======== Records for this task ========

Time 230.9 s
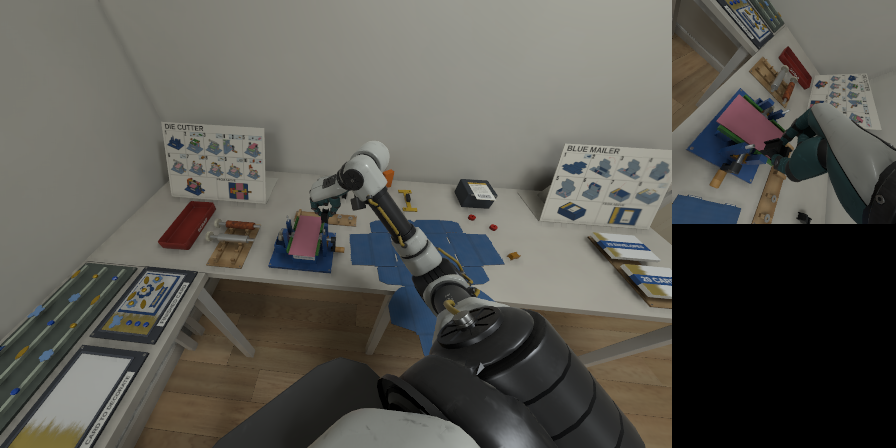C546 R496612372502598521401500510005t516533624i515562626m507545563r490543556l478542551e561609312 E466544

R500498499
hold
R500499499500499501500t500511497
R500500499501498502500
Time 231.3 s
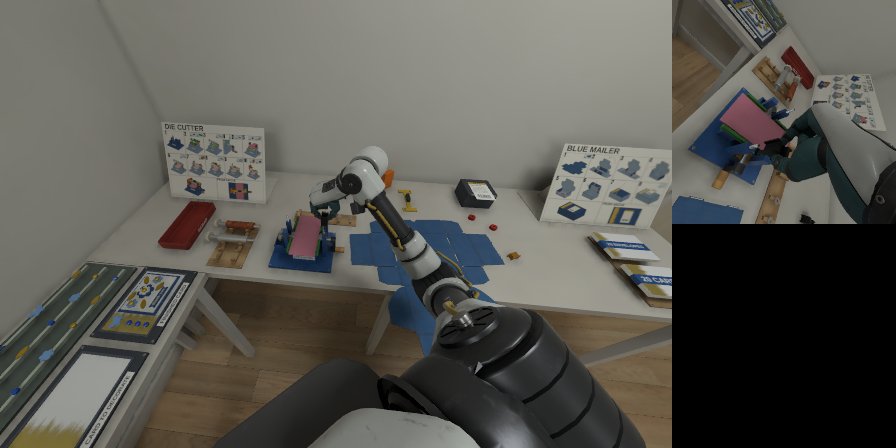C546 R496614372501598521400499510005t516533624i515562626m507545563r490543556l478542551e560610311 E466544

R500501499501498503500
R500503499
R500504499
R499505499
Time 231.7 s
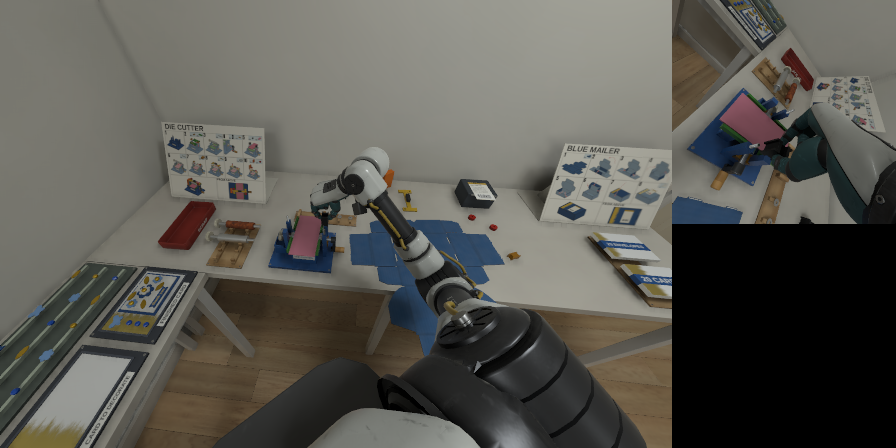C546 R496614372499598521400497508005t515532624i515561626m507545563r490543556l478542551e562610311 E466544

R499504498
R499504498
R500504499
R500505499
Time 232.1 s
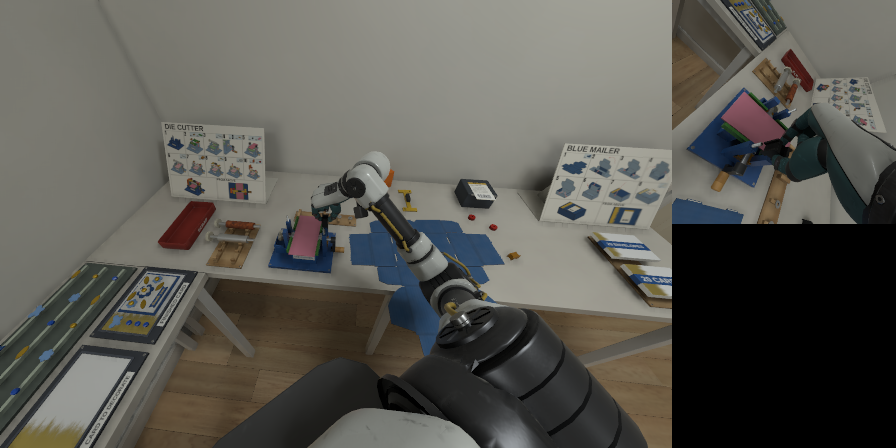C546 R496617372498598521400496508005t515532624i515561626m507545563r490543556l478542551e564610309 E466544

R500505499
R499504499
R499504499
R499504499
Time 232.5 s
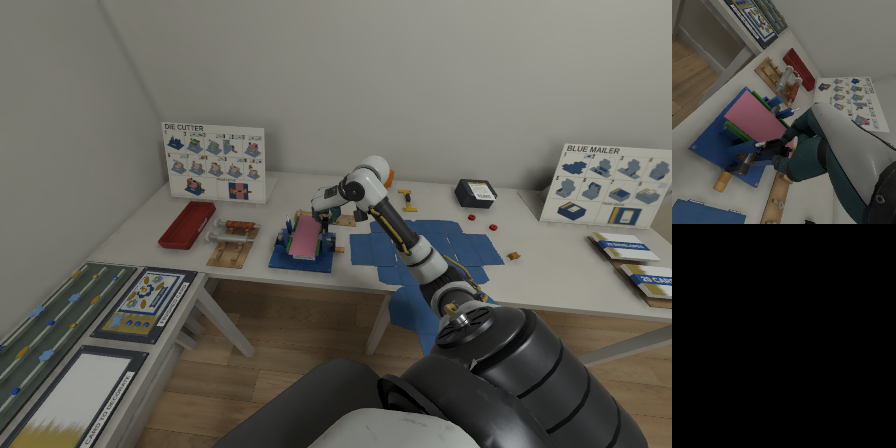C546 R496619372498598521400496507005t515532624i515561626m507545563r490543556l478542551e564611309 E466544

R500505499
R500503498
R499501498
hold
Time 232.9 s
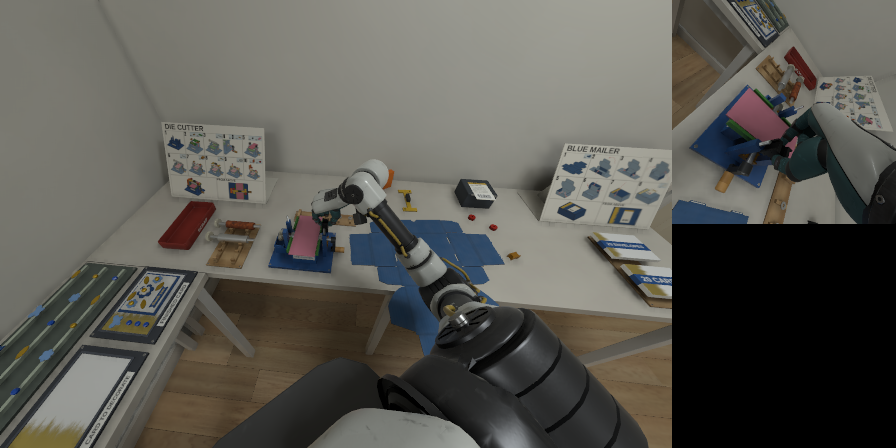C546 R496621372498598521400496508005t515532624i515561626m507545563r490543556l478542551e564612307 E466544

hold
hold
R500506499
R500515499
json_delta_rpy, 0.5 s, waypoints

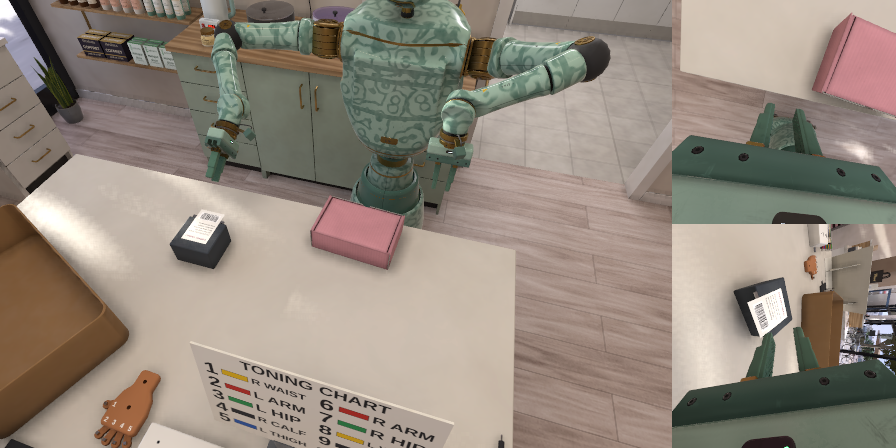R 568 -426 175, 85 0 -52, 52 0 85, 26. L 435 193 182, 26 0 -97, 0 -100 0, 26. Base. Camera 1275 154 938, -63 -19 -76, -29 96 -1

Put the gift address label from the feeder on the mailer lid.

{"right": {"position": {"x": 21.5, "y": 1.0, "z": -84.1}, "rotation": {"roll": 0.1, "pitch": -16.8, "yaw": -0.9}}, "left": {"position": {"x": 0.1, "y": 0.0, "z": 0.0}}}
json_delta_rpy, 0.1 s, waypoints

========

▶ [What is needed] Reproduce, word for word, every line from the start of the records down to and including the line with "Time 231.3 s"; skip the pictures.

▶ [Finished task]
Time 230.9 s
C546 R496612372502598521401500510005t516533624i515562626m507545563r490543556l478542551e561609312 E466544

R500498499
hold
R500499499500499501500t500511497
R500500499501498502500
Time 231.3 s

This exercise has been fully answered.